A nomination and confirmation process that can’t get America’s full team on the field quickly isn’t an “inside baseball” Washington spat — especially when the status quo serves no one except our adversaries and the consequences ripple far beyond Foggy Bottom. As American Foreign Service Association President Eric Rubin observed, “This is a major threat to our national security.”

When it comes to rallying our allies to help confront threats on the global stage, the list of vacancies is daunting with ambassadors missing in action from Australia to Canada to France to Germany to the United Kingdom, not to mention to the European Union and NATO. As we seek to compete with China — and tackle challenges and opportunities in the Asia-Pacific — we’re also missing our top players in India and Bangladesh, Japan and South Korea, and in the broader region, including the Philippines, Singapore, Sri Lanka, Thailand and Vietnam.

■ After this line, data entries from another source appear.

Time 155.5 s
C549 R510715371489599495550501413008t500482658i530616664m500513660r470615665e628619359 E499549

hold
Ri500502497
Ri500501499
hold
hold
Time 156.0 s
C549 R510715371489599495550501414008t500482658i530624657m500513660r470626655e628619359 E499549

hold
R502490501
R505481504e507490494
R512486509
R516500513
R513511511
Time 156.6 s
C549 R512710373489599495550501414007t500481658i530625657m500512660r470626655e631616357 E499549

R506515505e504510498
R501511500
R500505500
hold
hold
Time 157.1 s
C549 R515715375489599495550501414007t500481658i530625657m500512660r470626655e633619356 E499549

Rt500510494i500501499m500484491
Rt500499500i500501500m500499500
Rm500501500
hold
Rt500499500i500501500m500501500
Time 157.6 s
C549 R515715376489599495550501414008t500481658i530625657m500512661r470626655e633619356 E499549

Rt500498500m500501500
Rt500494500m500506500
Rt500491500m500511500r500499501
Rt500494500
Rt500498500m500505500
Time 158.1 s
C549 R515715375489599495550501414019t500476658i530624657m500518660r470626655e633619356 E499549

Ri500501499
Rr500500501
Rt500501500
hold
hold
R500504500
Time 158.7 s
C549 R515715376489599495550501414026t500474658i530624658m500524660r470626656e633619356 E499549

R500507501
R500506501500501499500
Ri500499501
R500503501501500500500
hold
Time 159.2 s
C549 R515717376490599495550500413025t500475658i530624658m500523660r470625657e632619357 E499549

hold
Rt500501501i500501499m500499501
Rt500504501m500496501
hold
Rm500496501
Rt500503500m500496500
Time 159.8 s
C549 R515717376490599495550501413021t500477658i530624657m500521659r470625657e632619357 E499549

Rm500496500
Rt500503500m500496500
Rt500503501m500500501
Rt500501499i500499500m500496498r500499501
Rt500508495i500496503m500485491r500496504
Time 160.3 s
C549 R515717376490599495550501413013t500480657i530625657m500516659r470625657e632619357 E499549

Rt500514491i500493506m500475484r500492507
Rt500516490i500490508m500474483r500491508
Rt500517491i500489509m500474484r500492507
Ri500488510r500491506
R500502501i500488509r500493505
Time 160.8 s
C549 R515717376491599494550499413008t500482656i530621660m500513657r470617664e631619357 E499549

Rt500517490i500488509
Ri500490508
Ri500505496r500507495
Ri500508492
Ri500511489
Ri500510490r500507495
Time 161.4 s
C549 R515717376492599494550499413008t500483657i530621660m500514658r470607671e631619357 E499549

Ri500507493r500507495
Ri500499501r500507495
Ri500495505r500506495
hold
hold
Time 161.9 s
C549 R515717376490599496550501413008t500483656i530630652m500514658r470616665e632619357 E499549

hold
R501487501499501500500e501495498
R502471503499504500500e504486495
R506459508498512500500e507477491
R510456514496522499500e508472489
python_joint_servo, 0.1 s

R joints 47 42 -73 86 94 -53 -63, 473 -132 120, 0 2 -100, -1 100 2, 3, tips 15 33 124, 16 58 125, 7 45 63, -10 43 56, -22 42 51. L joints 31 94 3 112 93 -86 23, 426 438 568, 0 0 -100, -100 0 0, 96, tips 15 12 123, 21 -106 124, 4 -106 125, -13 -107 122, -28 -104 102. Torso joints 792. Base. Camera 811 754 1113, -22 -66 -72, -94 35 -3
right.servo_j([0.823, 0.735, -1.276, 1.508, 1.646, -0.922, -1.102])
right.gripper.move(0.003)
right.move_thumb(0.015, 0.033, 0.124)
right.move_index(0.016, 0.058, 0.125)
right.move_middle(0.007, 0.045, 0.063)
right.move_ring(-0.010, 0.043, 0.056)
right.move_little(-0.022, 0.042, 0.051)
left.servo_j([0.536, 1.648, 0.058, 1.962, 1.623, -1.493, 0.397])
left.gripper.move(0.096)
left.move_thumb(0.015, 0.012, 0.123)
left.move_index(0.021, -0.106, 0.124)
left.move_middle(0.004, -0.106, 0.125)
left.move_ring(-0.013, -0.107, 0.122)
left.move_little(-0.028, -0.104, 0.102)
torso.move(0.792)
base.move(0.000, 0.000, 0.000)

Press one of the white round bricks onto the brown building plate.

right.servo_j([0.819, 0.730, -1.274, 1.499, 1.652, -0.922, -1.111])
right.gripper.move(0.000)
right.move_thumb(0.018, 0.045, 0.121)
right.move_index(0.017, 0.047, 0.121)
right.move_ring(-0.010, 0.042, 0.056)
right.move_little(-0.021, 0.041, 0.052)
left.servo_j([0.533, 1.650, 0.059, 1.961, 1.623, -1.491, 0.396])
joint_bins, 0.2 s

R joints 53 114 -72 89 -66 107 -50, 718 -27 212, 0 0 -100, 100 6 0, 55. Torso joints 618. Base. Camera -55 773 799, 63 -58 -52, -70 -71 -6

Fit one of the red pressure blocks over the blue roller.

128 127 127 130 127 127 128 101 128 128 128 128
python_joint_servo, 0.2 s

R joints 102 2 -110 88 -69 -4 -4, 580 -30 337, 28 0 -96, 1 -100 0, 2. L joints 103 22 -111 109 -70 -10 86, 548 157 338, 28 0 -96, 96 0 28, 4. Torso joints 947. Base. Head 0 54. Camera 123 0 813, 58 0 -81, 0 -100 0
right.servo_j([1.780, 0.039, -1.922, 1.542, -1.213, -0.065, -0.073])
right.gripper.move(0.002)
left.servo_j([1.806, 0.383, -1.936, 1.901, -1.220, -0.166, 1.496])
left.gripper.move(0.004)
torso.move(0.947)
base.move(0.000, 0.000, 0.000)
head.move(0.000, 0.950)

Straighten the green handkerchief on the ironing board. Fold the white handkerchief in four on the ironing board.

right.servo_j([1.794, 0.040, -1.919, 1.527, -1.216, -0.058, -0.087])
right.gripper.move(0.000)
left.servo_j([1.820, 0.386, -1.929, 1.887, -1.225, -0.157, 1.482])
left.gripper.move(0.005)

As China races ahead with its Belt and Road Initiative to spread its influence, the United States is also missing two-thirds of our global development leadership team: The Senate hasn’t confirmed a new head of the Millennium Challenge Corporation or the Development Finance Corporation. At America’s lead development agency, USAID, multiple senior officials are still awaiting a Senate vote, even after receiving the Foreign Relations Committee’s bipartisan backing. With COVID-19 still raging around the world, it should be a no-brainer to expeditiously confirm the newly nominated pandemic expert as the U.S. global HIV/AIDS coordinator.

In our own hemisphere it is essential we redouble our engagement both economically and on tackling the root causes driving instability and migration. To this day we still lack permanent U.S. ambassadors to El Salvador and Honduras — as well as Argentina and Brazil. Meanwhile, as the Middle East grapples with a civil war in Yemen and rising tensions with Iran, it is not in anyone’s interests not to have the United States represented by Senate-confirmed diplomats as soon as possible. But today, there is no U.S. ambassador in Israel, Saudi Arabia, or the United Arab Emirates. 

I am certainly grateful for the seasoned career professionals who are working day and night to fill these gaps temporarily, but they need the reinforcement that can only come from getting the full team on the field with the authority that comes from Senate confirmation.

The Senate rightfully takes seriously its constitutional role as a coequal branch of government in providing its advice and consent on presidential nominees, but that invaluable role works best when it works as intended — efficiently. And while the Hill may not like every pick, it too gets to — and should — vet nominees. But eventually, all deserve a timely up or down vote. 

America’s adversaries are not standing by and waiting for us to nominate and confirm America’s team around the globe. They are already moving onto the playing field and, in some cases, in ways that may not be in our interest. It’s time to stop waiting at home — and use bipartisan diplomacy to put Team USA back in the game.

Liz Schrayer is president and CEO of the U.S. Global Leadership Coalition.